Creative arts therapy programs are fairly recent additions to the health care field. Although many theories of mental and physical therapy have existed for centuries, it has been only in the last 90 years or so that health care professionals have truly realized the healing powers of music, art, dance, and other forms of artistic self-expression.

Art therapy is based on the idea that people who cannot discuss their problems with words must have another outlet for self-expression. In the early 1900s, psychiatrists began to look more closely at their patients' artwork, realizing that there could be links between the emotional or psychological illness and the arts. Sigmund Freud even did some preliminary research into the artistic expression of his patients.

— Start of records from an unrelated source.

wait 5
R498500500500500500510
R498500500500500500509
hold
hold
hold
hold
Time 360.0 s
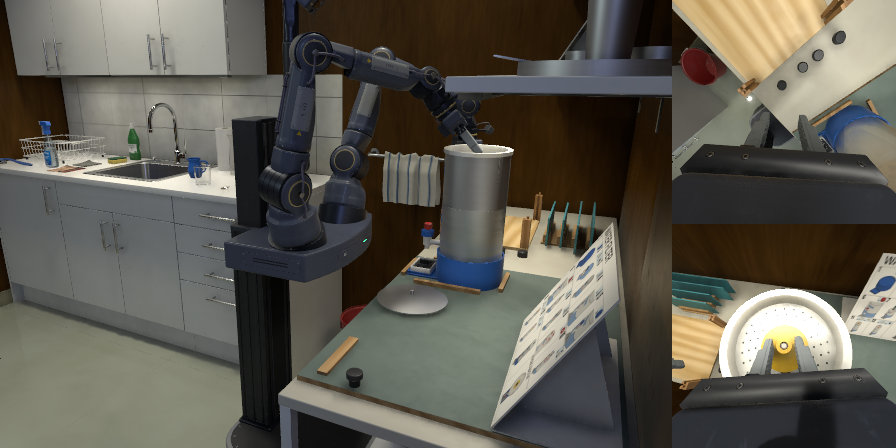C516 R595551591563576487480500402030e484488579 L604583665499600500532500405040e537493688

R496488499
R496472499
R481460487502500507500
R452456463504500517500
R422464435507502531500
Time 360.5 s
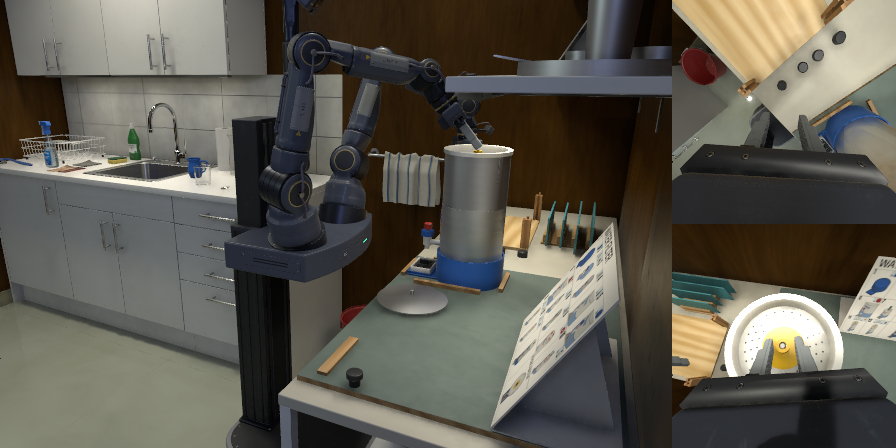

In the 1930s, art educators discovered that children often expressed their thoughts better with pictures and role-playing than they did through verbalization. Children often do not know the words they need to explain how they feel or how to make their needs known to adults. Researchers began to look into art as a way to treat children who were traumatized by abuse, neglect, illness, or other physical or emotional disabilities.

During and after World War II, the Department of Veterans Affairs (VA) developed and organized various art, music, and dance activities for patients in VA hospitals. These activities had a dramatic effect on the physical and mental well-being of World War II veterans, and creative arts therapists began to help treat and rehabilitate patients in other health care settings.

Because of early breakthroughs with children and veterans, the number of arts therapists has increased greatly over the past few decades, and the field has expanded to include drama, psychodrama, and poetry, in addition to the original areas of music, art, and dance. Today, creative arts therapists work with diverse populations of patients in a wide range of facilities, and they focus on the specific needs of a vast spectrum of disorders and disabilities. Colleges and universities offer degree programs in many types of therapies, and national associations for registering and certifying creative arts therapists work to monitor training programs and to ensure the professional integrity of the therapists working in the various fields.